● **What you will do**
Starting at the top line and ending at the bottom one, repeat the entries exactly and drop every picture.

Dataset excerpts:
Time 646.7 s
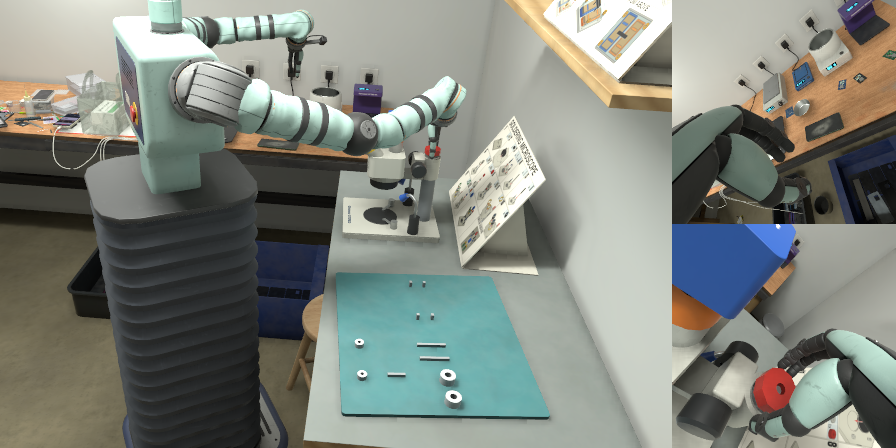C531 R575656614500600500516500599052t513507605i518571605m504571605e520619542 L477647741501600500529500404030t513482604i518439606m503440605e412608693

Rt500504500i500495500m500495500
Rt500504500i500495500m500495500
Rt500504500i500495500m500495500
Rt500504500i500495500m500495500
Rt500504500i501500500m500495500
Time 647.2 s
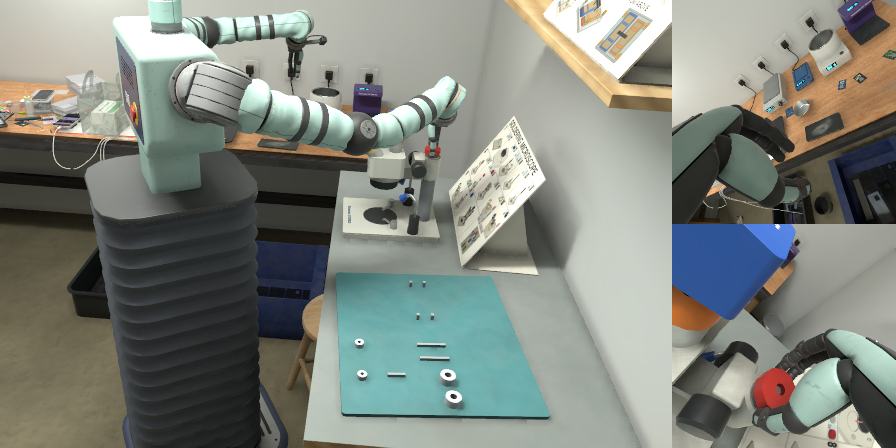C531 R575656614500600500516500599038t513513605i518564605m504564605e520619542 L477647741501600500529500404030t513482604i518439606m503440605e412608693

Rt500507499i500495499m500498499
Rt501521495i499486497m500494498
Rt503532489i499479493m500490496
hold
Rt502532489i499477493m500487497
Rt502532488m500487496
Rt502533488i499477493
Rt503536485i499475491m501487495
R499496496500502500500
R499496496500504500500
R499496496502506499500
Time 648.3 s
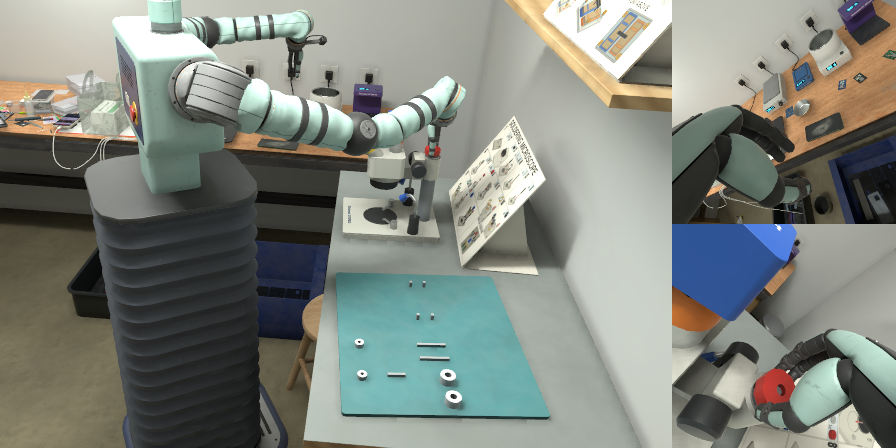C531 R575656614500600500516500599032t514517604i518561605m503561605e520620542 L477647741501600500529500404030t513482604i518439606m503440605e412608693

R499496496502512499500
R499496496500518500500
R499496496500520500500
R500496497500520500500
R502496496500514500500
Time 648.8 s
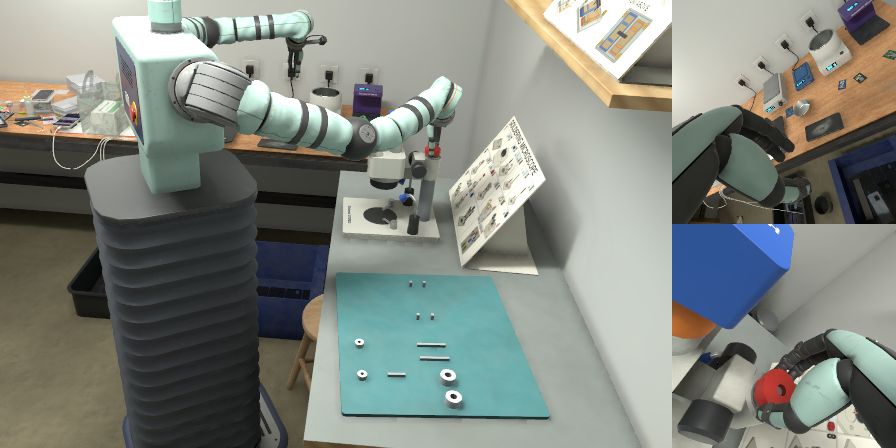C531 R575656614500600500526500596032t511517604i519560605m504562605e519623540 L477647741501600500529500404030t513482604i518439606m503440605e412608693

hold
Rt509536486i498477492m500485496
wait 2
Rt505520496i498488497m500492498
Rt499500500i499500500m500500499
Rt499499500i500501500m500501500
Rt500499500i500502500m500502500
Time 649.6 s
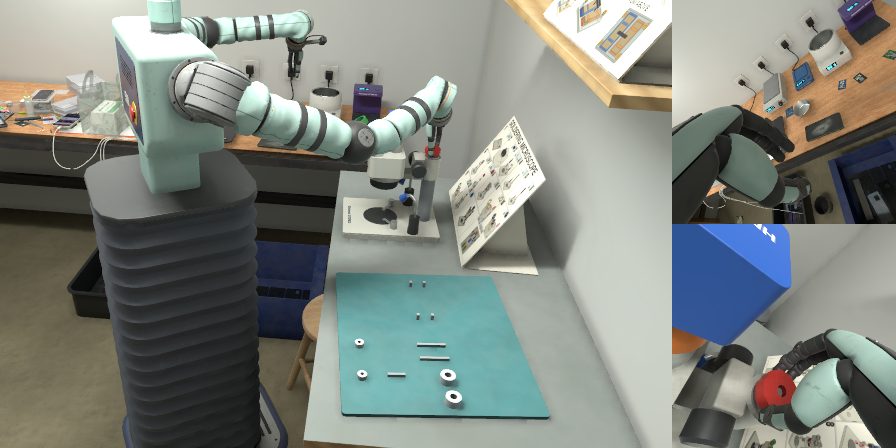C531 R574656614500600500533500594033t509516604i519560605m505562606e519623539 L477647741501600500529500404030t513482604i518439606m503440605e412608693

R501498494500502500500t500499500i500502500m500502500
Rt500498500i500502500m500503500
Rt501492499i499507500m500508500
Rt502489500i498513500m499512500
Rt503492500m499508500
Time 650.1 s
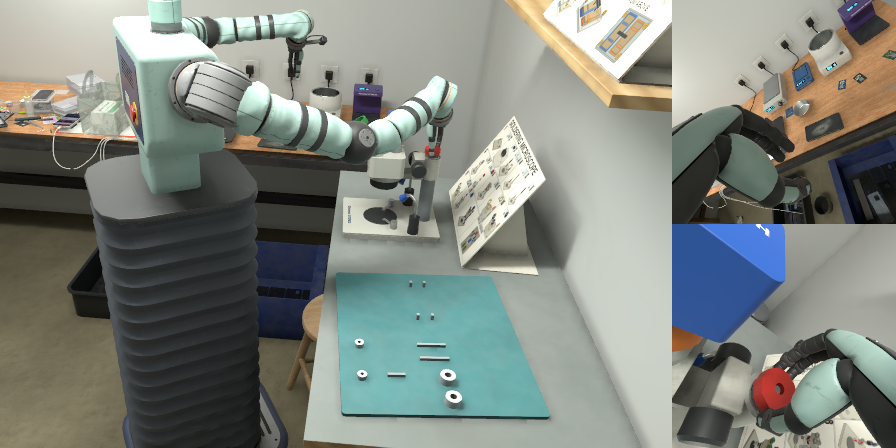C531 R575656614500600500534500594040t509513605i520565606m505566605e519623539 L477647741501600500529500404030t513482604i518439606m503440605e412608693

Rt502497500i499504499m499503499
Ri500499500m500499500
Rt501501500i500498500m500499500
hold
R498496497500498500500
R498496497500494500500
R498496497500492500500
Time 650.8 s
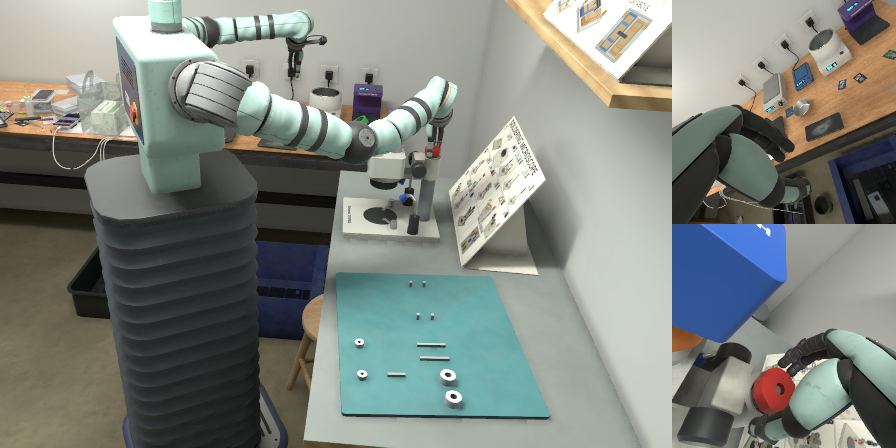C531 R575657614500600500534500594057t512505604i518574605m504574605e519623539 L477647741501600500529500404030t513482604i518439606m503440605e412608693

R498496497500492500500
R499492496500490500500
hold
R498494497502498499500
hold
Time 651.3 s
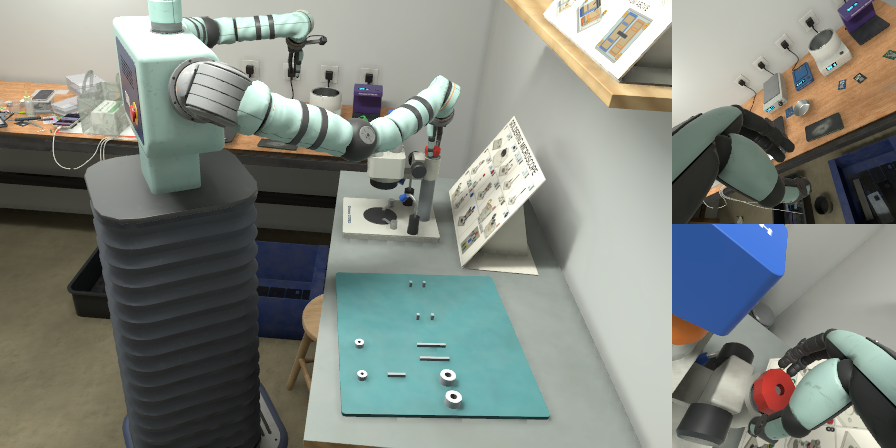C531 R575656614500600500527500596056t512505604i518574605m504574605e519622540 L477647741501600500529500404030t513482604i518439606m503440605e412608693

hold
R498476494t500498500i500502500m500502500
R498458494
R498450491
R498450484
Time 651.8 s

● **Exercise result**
Time 646.7 s
C531 R575656614500600500516500599052t513507605i518571605m504571605e520619542 L477647741501600500529500404030t513482604i518439606m503440605e412608693

Rt500504500i500495500m500495500
Rt500504500i500495500m500495500
Rt500504500i500495500m500495500
Rt500504500i500495500m500495500
Rt500504500i501500500m500495500
Time 647.2 s
C531 R575656614500600500516500599038t513513605i518564605m504564605e520619542 L477647741501600500529500404030t513482604i518439606m503440605e412608693

Rt500507499i500495499m500498499
Rt501521495i499486497m500494498
Rt503532489i499479493m500490496
hold
Rt502532489i499477493m500487497
Rt502532488m500487496
Rt502533488i499477493
Rt503536485i499475491m501487495
R499496496500502500500
R499496496500504500500
R499496496502506499500
Time 648.3 s
C531 R575656614500600500516500599032t514517604i518561605m503561605e520620542 L477647741501600500529500404030t513482604i518439606m503440605e412608693

R499496496502512499500
R499496496500518500500
R499496496500520500500
R500496497500520500500
R502496496500514500500
Time 648.8 s
C531 R575656614500600500526500596032t511517604i519560605m504562605e519623540 L477647741501600500529500404030t513482604i518439606m503440605e412608693

hold
Rt509536486i498477492m500485496
wait 2
Rt505520496i498488497m500492498
Rt499500500i499500500m500500499
Rt499499500i500501500m500501500
Rt500499500i500502500m500502500
Time 649.6 s
C531 R574656614500600500533500594033t509516604i519560605m505562606e519623539 L477647741501600500529500404030t513482604i518439606m503440605e412608693

R501498494500502500500t500499500i500502500m500502500
Rt500498500i500502500m500503500
Rt501492499i499507500m500508500
Rt502489500i498513500m499512500
Rt503492500m499508500
Time 650.1 s
C531 R575656614500600500534500594040t509513605i520565606m505566605e519623539 L477647741501600500529500404030t513482604i518439606m503440605e412608693

Rt502497500i499504499m499503499
Ri500499500m500499500
Rt501501500i500498500m500499500
hold
R498496497500498500500
R498496497500494500500
R498496497500492500500
Time 650.8 s
C531 R575657614500600500534500594057t512505604i518574605m504574605e519623539 L477647741501600500529500404030t513482604i518439606m503440605e412608693

R498496497500492500500
R499492496500490500500
hold
R498494497502498499500
hold
Time 651.3 s
C531 R575656614500600500527500596056t512505604i518574605m504574605e519622540 L477647741501600500529500404030t513482604i518439606m503440605e412608693

hold
R498476494t500498500i500502500m500502500
R498458494
R498450491
R498450484
Time 651.8 s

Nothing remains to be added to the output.